Malgré ce travail de recherche et les rencontres scientifiques qu’organisait très régulièrement L. CHERTOK avec les mondes de la psychanalyse, de la psychologie ou encore des sciences en général, il faudra attendre encore des années avant que la réhabilitation de l’hypnose comme véritable outil thérapeutique s’opère.

Vers la fin des années 1970, un psychanalyste nommé François ROUSTANG se forma à l’hypnose et l’intégra dans sa pratique. Il s’éloigna peu à peu de l’école analytique, et s’attacha à décrire les différentes étapes de l’hypnose ainsi qu’à développer de nouveaux concepts dans différents ouvrages, comme celui d’état “d’éveil paradoxal“.

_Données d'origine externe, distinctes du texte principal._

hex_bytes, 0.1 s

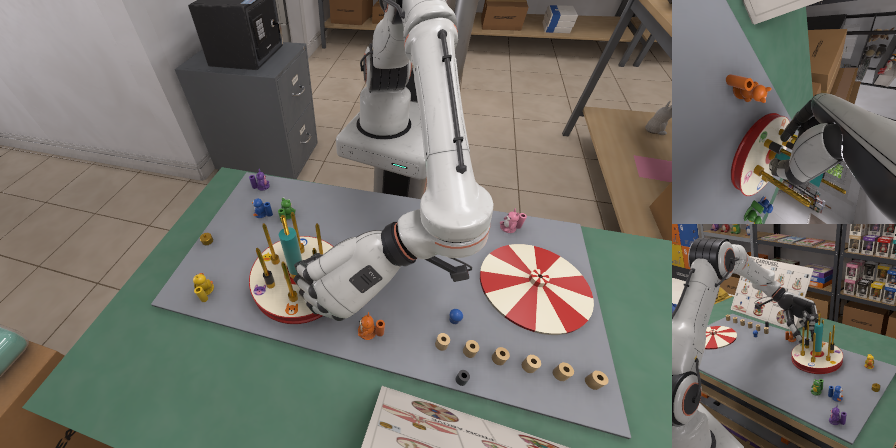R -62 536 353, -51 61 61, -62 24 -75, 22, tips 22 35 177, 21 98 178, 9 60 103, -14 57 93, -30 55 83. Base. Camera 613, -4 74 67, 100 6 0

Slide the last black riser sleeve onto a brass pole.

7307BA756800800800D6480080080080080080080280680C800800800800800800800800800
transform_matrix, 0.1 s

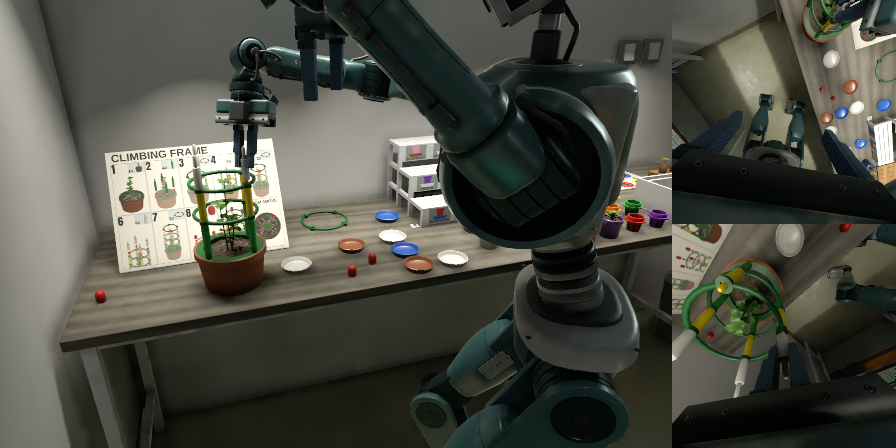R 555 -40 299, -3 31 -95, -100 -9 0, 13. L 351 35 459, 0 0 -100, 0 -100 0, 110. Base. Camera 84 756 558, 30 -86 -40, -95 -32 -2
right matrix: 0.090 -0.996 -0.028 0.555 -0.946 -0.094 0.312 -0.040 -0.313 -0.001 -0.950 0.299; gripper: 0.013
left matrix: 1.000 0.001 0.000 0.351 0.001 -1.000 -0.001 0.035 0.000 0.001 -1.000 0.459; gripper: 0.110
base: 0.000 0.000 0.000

Reconsidérant la place du thérapeute ainsi que celle du corps dans la thérapie, travaillant la notion de changement rendu possible par le “non-vouloir“, encore appelé aujourd’hui le “lâcher-prise“, François ROUSTANG est un des plus brillants penseurs de l’hypnose dans le monde francophone actuel, comme le rapporte J. BENHAIEM en 2009(12).

Dans les années 1980, la création de deux formations proposées d’une part par L. CHERTOK et D. MICHAUX, et d’autre part par les psychiatres ericksonniens J. GODIN et A. MALAREVICZ, ont eu un rôle d’entraînement important pour les thérapeutes et ont permis ce regain d’intérêt pour l’hypnose perceptible tant chez certains médias d’orientation médicale que chez le grand public.

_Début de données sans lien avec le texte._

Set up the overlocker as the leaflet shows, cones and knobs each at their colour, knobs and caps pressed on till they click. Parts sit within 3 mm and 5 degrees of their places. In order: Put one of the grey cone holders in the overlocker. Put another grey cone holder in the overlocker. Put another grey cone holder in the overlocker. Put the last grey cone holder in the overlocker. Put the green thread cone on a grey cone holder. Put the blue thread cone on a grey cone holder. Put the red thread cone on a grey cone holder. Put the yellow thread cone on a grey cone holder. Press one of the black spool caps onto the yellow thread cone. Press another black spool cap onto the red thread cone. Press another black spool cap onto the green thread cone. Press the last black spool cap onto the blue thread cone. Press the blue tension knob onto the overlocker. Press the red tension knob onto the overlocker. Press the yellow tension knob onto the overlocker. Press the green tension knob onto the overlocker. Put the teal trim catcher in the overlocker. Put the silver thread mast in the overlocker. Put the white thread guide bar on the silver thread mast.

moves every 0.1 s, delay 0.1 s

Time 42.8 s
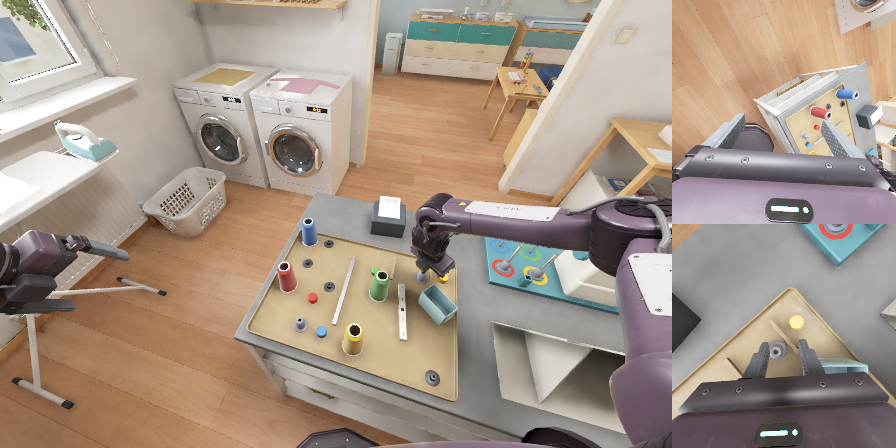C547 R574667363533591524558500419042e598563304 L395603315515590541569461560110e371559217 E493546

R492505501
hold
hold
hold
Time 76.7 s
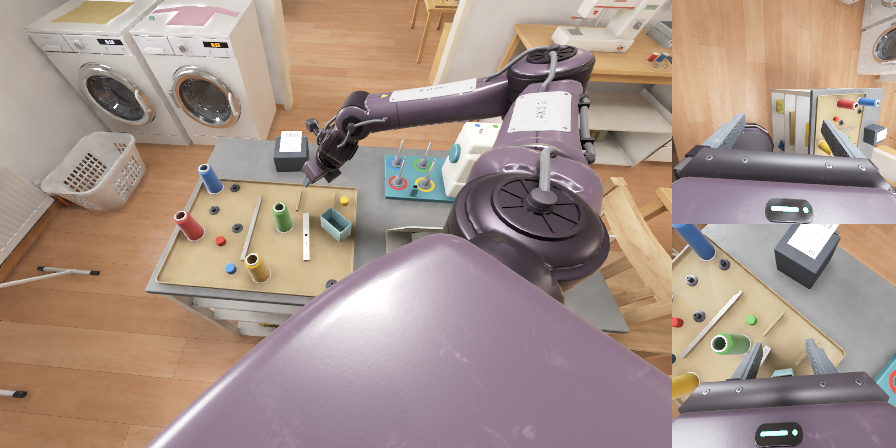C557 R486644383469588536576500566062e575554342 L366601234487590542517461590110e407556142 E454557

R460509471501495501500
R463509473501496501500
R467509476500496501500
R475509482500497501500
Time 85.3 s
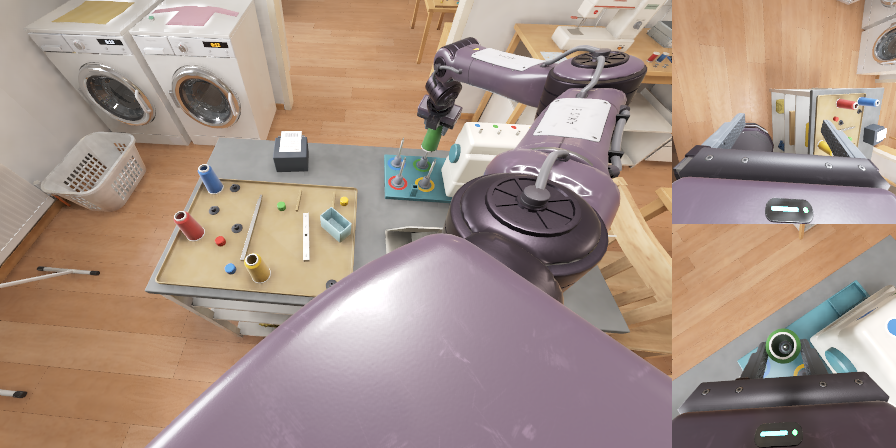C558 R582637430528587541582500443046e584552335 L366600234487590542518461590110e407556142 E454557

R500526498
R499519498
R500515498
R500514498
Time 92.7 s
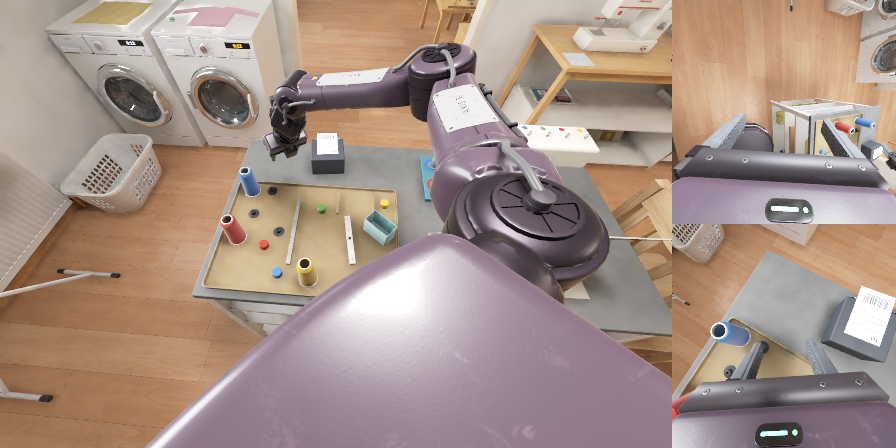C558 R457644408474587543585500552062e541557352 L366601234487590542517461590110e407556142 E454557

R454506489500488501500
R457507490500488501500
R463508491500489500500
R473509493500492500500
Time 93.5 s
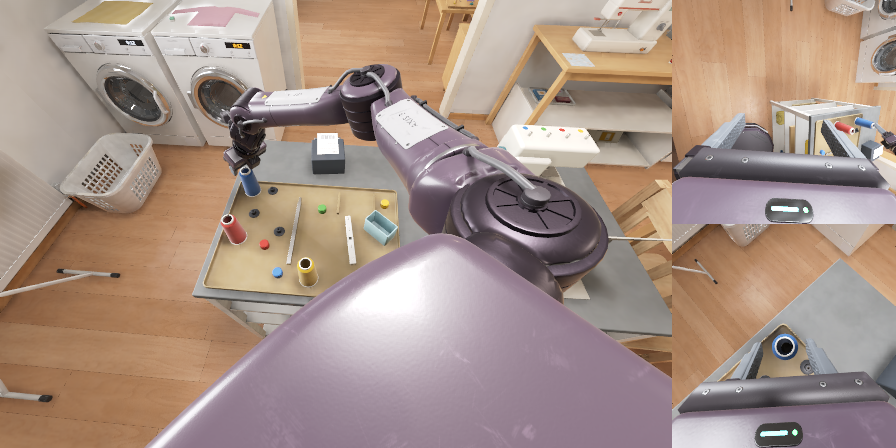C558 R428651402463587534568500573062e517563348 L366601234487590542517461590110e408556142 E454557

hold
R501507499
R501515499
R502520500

La diversité des pratiques proposées, de l’hypnoanalyse à l’hypnose ericksonnienne, l’application dans les nombreux aspects du traitement de la douleur et des traumatismes et, depuis quelques années, son utilisation comme outil de concentration et de gestion émotionnelle ont permis aux thérapeutes et patients de juger de l’intérêt de ces pratiques. Notons le travail considérable effectué par le Dr FAYMONVILLE au CHU de Liège dans le traitement de la douleur, dans le cadre de ce qu’elle appela l’hypnosédation, ayant permis de réaliser de nombreuses interventions chirurgicales nécessitant jusqu’alors une anesthésie générale.

La recherche dans ce même domaine du Dr J. BENHAÏEM et la mise en place d’un Diplôme Universitaire à Paris VI vers les années 2000 attestent de même de la réintégration de

l’hypnose au domaine médical.

La naissance de nouveaux modèles thérapeutiques avec les thérapies brèves sur lesquelles nous reviendrons, comme les thérapies cognitives et comportementales, les thérapies systémiques ou encore la gestalt thérapie, a permis d’apporter une autre approche que celle de la psychanalyse, avec des implications pratiques différentes. L’hypnose peut se conjuguer avec l’une ou l’autre de ces pratiques, tout en apportant des éléments thérapeutiques spécifiques. Et c’est en grande partie l’apport de ces éléments spécifiques , comme la capacité de mieux réguler les émotions, d’agir sur les sensations, l’accès à certaines réactions organiques, qui suscita l’intérêt croissant de diverses professions de santé concernées par ces différents troubles.

De plus en plus de thérapeutes intègrent l’hypnose dans le cadre de leur pratique, et les congrès d’hypnose rassemblent de plus en plus de monde. Evoquons pour exemple le dernier congrès de La Société Internationale d’Hypnose tenu à Brême en Octobre 2012, et qui rassembla 2300 participants, de nombreux pays et de spécialités différentes, et près de 300 conférenciers.